Screening Log, September 2007

Halloween
USA / 2007

There is one thing that needs to be stated about Rob Zombie’s remake of John Carpenter’s Halloween right off the bat: It is essentially pointless. Zombie adds little or nothing of quality to Carpenter’s original film (though he adds much quantitatively), and it would be difficult to argue that Zombie does anything more for Carpenter’s seminal film than offer a very loud, aggressive, startling piece of film interpretation. Like Peter Jackson’s King Kong, Zombie’s film is like the product of a fanboy film appreciation society funded by millions and millions of dollars. It’s like a version of a film turned into a Universal Studios ride, amped up in every way, then refilmed for our consumption with all of the expected notes in place (or replaced).

But once we get that out of the way, and we heave a small sigh of relief with the realization that, for all its faults, it’s not utterly dreadful, Zombie’s film actually delivers in ways that one might not expect.

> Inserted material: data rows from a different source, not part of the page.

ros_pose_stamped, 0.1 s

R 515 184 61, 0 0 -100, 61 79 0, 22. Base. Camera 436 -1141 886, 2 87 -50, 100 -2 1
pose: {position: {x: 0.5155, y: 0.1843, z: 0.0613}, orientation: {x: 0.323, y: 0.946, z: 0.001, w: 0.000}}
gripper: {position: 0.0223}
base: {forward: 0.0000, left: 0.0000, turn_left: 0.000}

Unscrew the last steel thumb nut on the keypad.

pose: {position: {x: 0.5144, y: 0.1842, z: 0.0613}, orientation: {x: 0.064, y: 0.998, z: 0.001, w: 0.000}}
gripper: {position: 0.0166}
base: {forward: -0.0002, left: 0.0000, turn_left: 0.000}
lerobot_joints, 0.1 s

Sure, he gets significant things wrong: Michael’s white trash childhood is pure Rob Zombie and has little of the deep-seated terror of a simple middle-class suburban kid gone inexplicably awry. Getting this out of the way, and following it with some near-deathly scenes of one-on-one therapy with a distinctly post-Dr.-Phil Dr. Loomis (who here seems to exist as a poe-faced, semi-parodic cousin to the shrink at the end of Psycho), Zombie hits his stride with the boobs and blood, delivering to the audience every expected slash, gash, pummel, and crunch with disquieting and distinctly unexpected vividness and violence.

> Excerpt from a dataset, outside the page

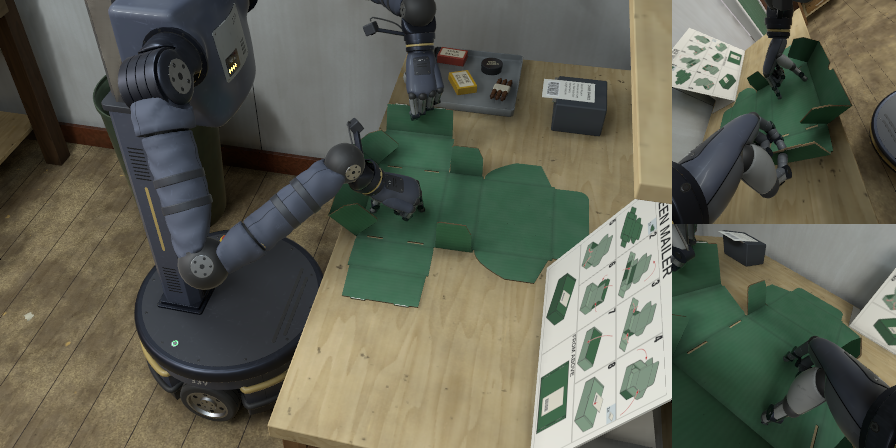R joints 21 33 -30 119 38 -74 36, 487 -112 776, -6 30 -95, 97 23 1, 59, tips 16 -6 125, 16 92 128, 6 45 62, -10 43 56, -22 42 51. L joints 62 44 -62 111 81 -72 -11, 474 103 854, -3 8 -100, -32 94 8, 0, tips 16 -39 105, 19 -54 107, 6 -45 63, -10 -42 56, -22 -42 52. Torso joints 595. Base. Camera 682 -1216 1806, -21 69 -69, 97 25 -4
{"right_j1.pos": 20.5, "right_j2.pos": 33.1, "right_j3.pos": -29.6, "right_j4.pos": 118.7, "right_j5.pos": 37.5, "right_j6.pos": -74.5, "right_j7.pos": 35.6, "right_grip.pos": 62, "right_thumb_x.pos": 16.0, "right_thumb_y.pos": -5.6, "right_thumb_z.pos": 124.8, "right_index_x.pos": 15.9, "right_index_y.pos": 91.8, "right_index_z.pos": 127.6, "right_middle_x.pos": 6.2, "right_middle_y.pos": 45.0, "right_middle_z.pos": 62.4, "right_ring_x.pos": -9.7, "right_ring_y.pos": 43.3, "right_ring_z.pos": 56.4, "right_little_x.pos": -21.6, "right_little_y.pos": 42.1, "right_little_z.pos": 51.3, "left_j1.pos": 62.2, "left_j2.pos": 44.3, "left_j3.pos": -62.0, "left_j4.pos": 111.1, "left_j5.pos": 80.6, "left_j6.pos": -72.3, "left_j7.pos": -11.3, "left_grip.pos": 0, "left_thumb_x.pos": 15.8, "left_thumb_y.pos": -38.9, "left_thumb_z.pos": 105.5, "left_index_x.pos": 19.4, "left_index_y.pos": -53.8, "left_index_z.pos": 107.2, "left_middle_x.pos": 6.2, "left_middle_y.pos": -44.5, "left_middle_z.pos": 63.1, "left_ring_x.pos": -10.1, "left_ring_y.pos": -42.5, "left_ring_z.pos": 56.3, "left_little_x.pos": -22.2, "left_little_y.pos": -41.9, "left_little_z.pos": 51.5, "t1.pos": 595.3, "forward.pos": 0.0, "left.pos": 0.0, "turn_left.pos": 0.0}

So, why is this the least bit compelling? Because unlike Eli Roth and the other Splat Packers, Zombie is a stylist. He realizes that all of this nastiness is only worth it when integrated into a discourse of images — of women’s bodies, of death, of abused children, of abused animals, and so forth. That, with each film, it becomes increasingly difficult to know what Zombie thinks of all this — whether he cynically thinks it is merely entertaining to fantasize about brutality (possible), whether he desires to imply some social message (unlikely), or whether he actually relishes cruelty, mental illness, death, and putrefaction (hmm …) — is what makes his films so consistently provocative (in, I would argue, a good way), their thoroughgoing transgression so deeply unpleasant. This is to say, by way of a privileged negative example, that if Eli Roth weren’t so cinematically illiterate or so shallow in his moralizing, his films might make us ponder the way the horror genre feeds us and feeds off us in the way that Zombie’s films do.

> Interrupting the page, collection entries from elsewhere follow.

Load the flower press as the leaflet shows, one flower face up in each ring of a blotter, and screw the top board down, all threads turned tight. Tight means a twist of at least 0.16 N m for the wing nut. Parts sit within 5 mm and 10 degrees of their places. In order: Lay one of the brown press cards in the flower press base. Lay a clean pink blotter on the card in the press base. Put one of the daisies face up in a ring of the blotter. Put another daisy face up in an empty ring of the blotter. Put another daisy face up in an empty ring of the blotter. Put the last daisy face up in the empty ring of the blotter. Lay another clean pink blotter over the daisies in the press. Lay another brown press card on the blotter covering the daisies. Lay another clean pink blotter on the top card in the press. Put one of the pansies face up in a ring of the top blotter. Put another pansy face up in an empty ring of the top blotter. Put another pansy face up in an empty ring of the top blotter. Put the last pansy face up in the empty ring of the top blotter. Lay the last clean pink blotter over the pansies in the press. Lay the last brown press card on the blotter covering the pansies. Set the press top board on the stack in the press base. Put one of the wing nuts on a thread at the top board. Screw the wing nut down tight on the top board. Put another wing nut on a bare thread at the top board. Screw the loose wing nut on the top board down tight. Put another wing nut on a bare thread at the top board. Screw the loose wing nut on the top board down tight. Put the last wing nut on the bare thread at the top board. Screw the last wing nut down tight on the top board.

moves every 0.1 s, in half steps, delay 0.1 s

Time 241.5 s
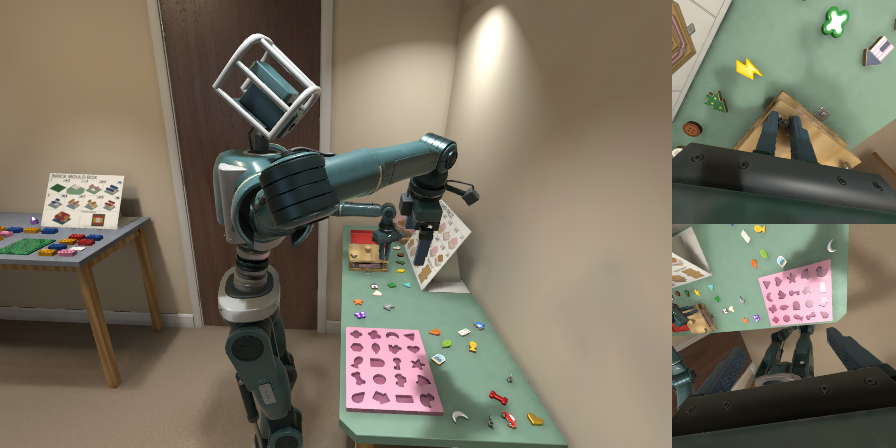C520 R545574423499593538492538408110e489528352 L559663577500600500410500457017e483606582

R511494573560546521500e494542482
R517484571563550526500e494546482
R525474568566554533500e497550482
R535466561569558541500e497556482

And it is this fact that, in spite of the film’s pointlessness in the face of the original, makes Zombie the perfect person to make this film. Carpenter’s Halloween is the archetypal slasher film; it is the very film that promulgated killer-cam aesthetics, that ought always to raise the hackles of feminist film theorists in suggesting the director’s (and then the audience’s) complicity in the punishment of female sexuality, in the sexualization of death and the mortification of women’s bodies. Zombie has nothing of substance to add to this debate; he has only style. But his particular stylistic obsession — his desire to vividly and relentlessly depict a bare-breasted woman being stabbed and bloodied, his utter lack of compunction about drawing our sympathies in one direction and then violently pulling them back — make him a worthy heir to Carpenter in the manipulation of viewer identification in the horror film. And he earns this place without a single killer-cam POV.